FDA Pregnancy Category FDA Pregnancy Category B (prior classification); current labeling indicates sotalol crosses the placenta and is present in fetal tissue. Animal studies have not demonstrated teratogenicity, but neonatal bradycardia, hypoglycemia, and respiratory depression have been reported with beta-blocker use near delivery. Sotalol should be used during pregnancy only when the potential benefit justifies the potential risk to the fetus. It is present in breast milk at concentrations higher than in maternal plasma; breastfeeding is generally not recommended.
Consult your healthcare provider for the most current pregnancy safety information.
The first trimester is the period of organogenesis — when major organ systems develop. Medicine exposure during this period carries the highest risk of structural birth defects. The risk is greatest between weeks 5–10 when the heart, limbs, and neural tube form.
Major structural development is complete by the second trimester, but organ maturation continues. Medicine exposure during this period may affect fetal growth and functional development. Some medicines can cause fetal growth restriction.
Medicines taken near delivery can affect the newborn. Some medicines (NSAIDs, SSRIs, benzodiazepines) should be discontinued or tapered before delivery. Neonatal withdrawal syndromes can occur with opioids, benzodiazepines, and SSRIs if taken throughout pregnancy.

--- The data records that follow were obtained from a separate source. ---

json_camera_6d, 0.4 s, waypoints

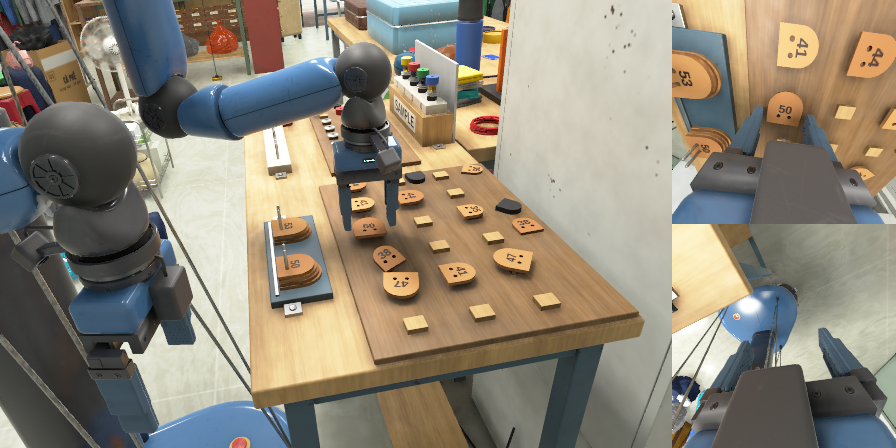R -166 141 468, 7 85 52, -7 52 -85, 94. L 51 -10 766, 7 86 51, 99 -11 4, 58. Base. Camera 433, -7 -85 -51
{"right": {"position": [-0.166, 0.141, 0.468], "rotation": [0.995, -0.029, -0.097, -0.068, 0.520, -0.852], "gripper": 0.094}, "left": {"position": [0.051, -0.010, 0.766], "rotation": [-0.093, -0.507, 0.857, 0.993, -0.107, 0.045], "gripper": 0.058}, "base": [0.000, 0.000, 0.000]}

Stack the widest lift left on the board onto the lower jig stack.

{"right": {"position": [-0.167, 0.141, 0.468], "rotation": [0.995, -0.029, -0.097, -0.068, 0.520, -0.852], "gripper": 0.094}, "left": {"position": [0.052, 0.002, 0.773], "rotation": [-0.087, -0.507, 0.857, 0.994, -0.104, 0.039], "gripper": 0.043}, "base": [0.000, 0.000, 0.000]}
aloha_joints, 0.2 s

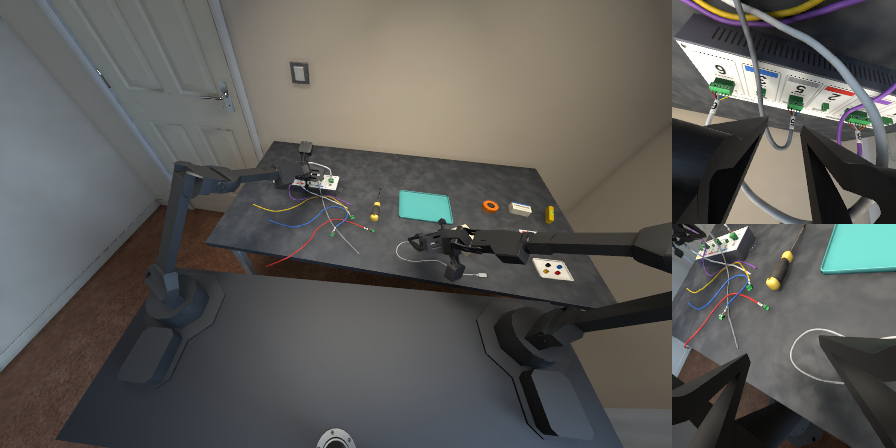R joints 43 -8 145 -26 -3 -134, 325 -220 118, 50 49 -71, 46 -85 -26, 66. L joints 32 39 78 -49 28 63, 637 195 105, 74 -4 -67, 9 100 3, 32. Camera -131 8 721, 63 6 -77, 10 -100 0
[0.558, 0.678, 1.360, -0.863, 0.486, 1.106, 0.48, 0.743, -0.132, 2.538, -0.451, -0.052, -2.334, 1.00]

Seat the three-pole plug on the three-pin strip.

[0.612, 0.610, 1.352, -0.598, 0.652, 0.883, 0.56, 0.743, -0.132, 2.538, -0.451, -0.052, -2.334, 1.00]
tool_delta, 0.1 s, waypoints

Most medicines pass into breast milk to some degree. The amount an infant receives depends on: maternal medicine concentration in plasma, the medicine's molecular weight, protein binding, lipid solubility, oral bioavailability in the infant, and timing of feeding relative to maternal dose.
For medicine-specific breastfeeding information, the LactMed database(National Library of Medicine) is the most comprehensive and regularly updated resource. The relative infant dose (RID) — the percentage of the maternal weight-adjusted dose that the infant receives — is the standard metric for assessing breastfeeding safety. An RID of <10% is generally considered acceptable for most medicines.